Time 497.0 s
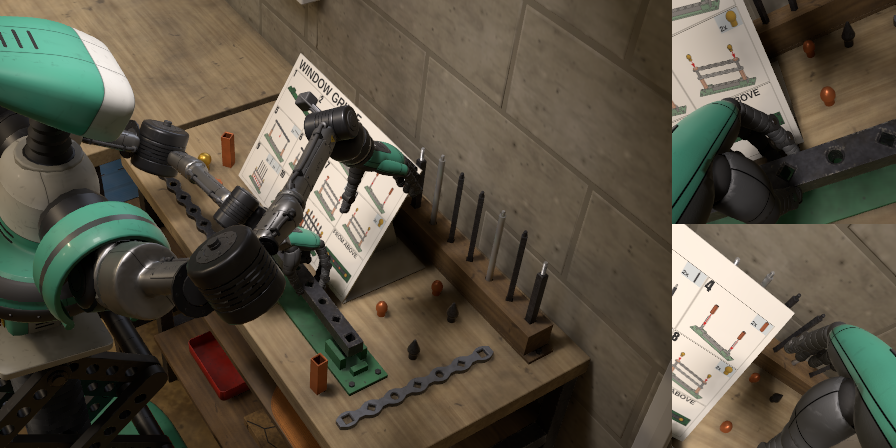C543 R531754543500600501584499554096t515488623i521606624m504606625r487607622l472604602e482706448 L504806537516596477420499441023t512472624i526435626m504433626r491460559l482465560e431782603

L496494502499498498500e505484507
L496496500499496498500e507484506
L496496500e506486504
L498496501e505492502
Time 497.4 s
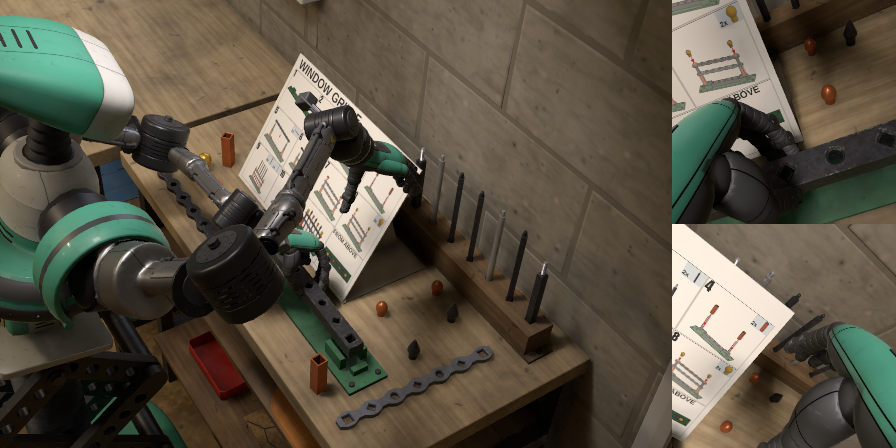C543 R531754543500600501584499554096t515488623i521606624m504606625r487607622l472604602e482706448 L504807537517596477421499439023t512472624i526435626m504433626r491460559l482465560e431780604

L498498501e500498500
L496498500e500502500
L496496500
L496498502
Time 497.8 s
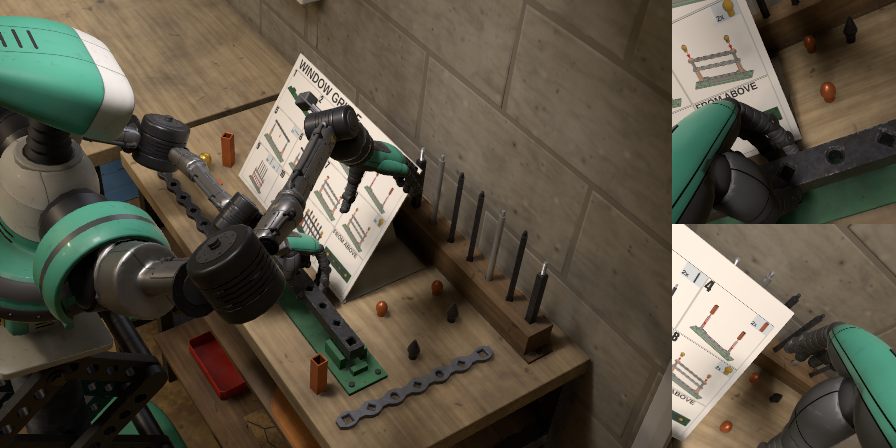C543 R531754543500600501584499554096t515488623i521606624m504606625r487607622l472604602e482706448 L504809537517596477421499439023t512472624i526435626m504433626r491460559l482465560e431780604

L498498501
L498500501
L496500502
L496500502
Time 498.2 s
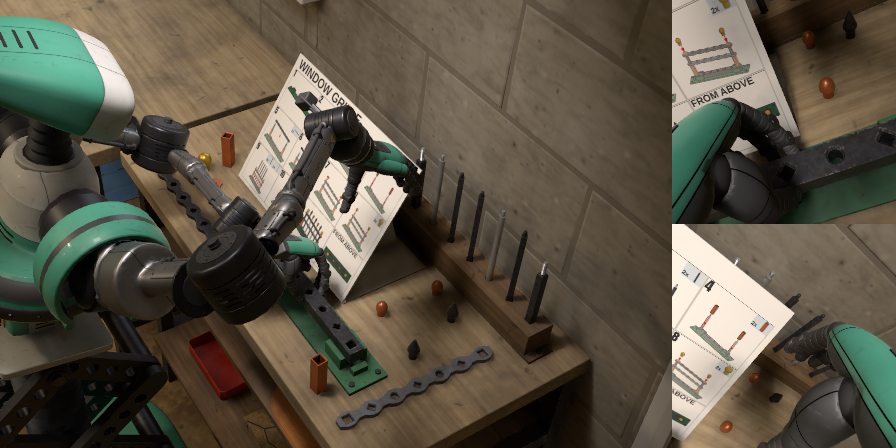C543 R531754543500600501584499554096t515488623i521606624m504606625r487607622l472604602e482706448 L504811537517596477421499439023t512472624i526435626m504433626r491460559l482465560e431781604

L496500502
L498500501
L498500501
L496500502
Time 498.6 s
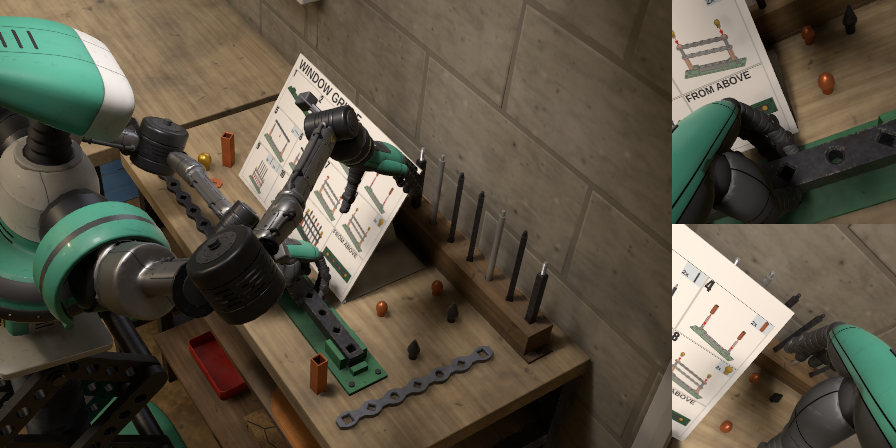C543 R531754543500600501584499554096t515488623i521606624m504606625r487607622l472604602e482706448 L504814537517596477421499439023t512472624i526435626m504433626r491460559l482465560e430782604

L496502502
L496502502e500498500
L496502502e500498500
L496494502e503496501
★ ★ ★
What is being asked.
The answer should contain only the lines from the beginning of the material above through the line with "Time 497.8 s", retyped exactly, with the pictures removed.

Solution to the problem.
Time 497.0 s
C543 R531754543500600501584499554096t515488623i521606624m504606625r487607622l472604602e482706448 L504806537516596477420499441023t512472624i526435626m504433626r491460559l482465560e431782603

L496494502499498498500e505484507
L496496500499496498500e507484506
L496496500e506486504
L498496501e505492502
Time 497.4 s
C543 R531754543500600501584499554096t515488623i521606624m504606625r487607622l472604602e482706448 L504807537517596477421499439023t512472624i526435626m504433626r491460559l482465560e431780604

L498498501e500498500
L496498500e500502500
L496496500
L496498502
Time 497.8 s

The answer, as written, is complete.